«Ve, perdóname, yo a vos no te critico ni te opino nada de tus Mandalas, tus matas, tus gatos o tus horas y horas de búsqueda en la red de citas de Coelho con arco iris, atardeceres y playas». Así, así le dijo esta persona a mi lado a alguien al otro lado del teléfono. No soy de escuchar conversaciones ajenas, pero sus gritos me impidieron no hacerlo, menos cuando cierra con un sonoro «no jodás». Es tarde, el bus va lleno, era imposible no notarlo.
Si, podría imaginarse que se trata de un hombre con una mujer, pues no, esta es una mujer, muy alterada, ofuscada. Su pelo cubrió su cara, resopló para quitárselo mientras guardaba su teléfono. «no puedo creer a esta huevona» dijo.
Fue ahí cuando me acordé de Paul Watzlawick cuando escribió: “Llevar una vida amargada lo puede cualquiera, pero amargarse la vida a propósito es un arte que se aprende.” y tiene mucha razón, no cualquiera sabe cómo amargarse de verdad, disfrutarlo y llevarlo a ese nivel de grandeza, a ese punto en donde acompaña con pandereta una canción de Radiohead.
La pelada de casa, la de las Mandalas y los gatos, seguramente ignorante de la realidad de su interlocutora hizo algún comentario propio de quien decidió enfocarse en la felicidad sin importar qué mientras que su, digamos, amiga, no logro entenderla e interpretó su mensaje como una sátira a su mal momento.

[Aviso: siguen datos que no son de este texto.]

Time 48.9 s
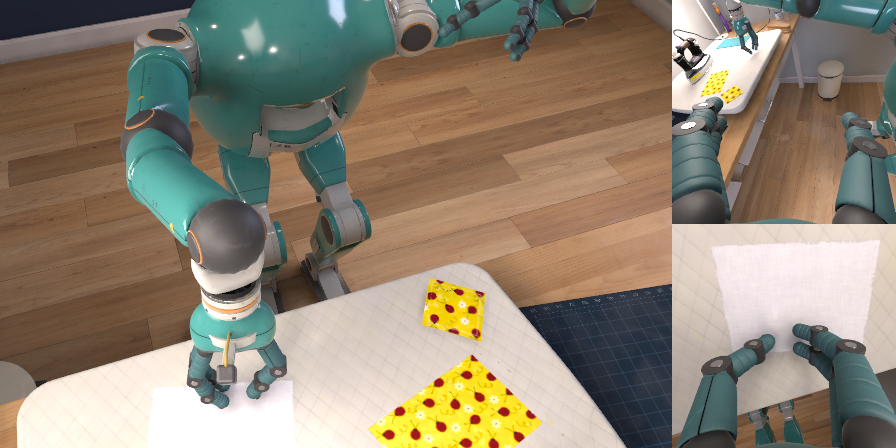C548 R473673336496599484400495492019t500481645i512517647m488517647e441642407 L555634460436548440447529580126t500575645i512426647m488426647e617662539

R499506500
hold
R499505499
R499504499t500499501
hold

Seamos honestos, cuando tenés un día de mierda lo último que querés, al menos yo, es un lastimero «pero tranquilo, mañana sale el sol» pues obvio que sale, pues, ni que estuviéramos en el polo norte.
Es bueno amargarse de vez en cuando, te permite ver la realidad con los ojos bien abiertos. Caminas por el borde del pesimismo, pero es un abismo bonito, por lo oscuro y sin eco. Sabes que tarde o temprano la historia te dará la razón y que, en el fondo, quienes cabalgan en unicornios no podrán alcanzarte cuando vuelas en la realidad.

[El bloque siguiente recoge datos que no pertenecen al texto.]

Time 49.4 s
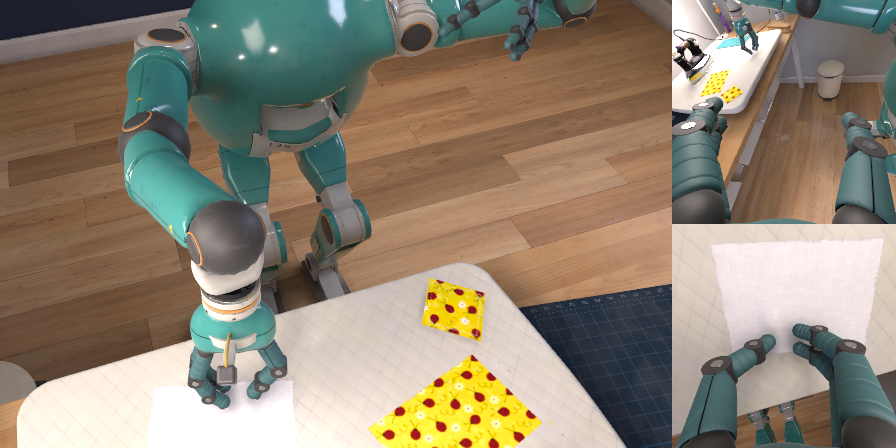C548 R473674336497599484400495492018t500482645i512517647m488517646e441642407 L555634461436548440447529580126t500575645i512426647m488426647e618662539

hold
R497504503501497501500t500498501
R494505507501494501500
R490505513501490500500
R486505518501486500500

Si, también es cierto, que todo tiene un límite y estar amargado a toda hora no le permitirá al mundo interactuar con vos porque, según ellos, tu energía no lo permite. Curioso, esta misma gente es la que reniega al punto de maldecir la vida cuando algo no sale como lo planeó. Mirá vos, no les podés decir nada porque inmediatamente, como un acto reflejo, te salen con el «yo sabía que sería así, mucha idiota»… proactividad señores, «piensa mal y acertarás»
Amargarse es un arte, sobretodo cuando podés hacerlo sin interferir en los demás, cuando en medio de tu amargura (nunca tristeza o depresión) podes con dos o tres palabras aterrizarlos a un mundo más real, más cerca a un escenario en donde puedan hacer su acto sin correr los riesgos de flotar entre nubes y soñar.
No soy un amarguetas ni un amargado, pero si me gusta estar abrazando la realidad como quien abraza la botella de Pedialyte en un viaje a la India. Me gusta saber lo que me pasa con la certeza de que el presente es mío, me pertenece y que mi felicidad no depende de un tercero y su estado de ánimo o momento de vida.
Voy por la vida sacando sonrisas, si, como un cómico ambulante pero sin comedia. La realidad tiende a serlo. No necesitas sobreactuarla, es cuestión de recibirla a como viene, a veces triste, a veces dulce y a veces amarga.
Estoy, gracias a Dios, los gatos y las mandalas, rodeado de muy buena gente, gente que ha entendido mi arte de amargarme, no de ser amargado, y que, aun en contra de sus creencias filosóficas, disfrutan de vez en cuando del humor negro, del pesimismo bien llevado y de esa dosis de realidad que todo soñador reclama.
Agradezco por eso y me excuso si alguna vez se me fue la mano con mis silencios prolongados, con mis ausencias, con mi, a lo Darth Vader, oscuridad pero de ahí vienen mis mejores anécdotas esas que he de compartir con las generaciones futuras. Soy como un limón, pero no del que cae en el ojo, no, sino del que viene para el tequila.
Un aforismo del psicólogo norteamericano Alan Watts dice que «la vida es un juego cuya primera regla es: esto no es un juego, es muy serio», escribió también Watzlawick y no para afrontarla con esa seriedad se requiere un buen ancla, mucha sensatez y, en mi caso, la amargura para equilibrar tanta dulzura.
Por cierto, al rato la señorita del bus, ya sentada en su silla, cuchicheó algo, sonrió y su enojo se convirtió en timidez. Pudo superarlo, pudo abandonar un rato amargo. Quise preguntarle cómo pero, la verdad, me dio pereza.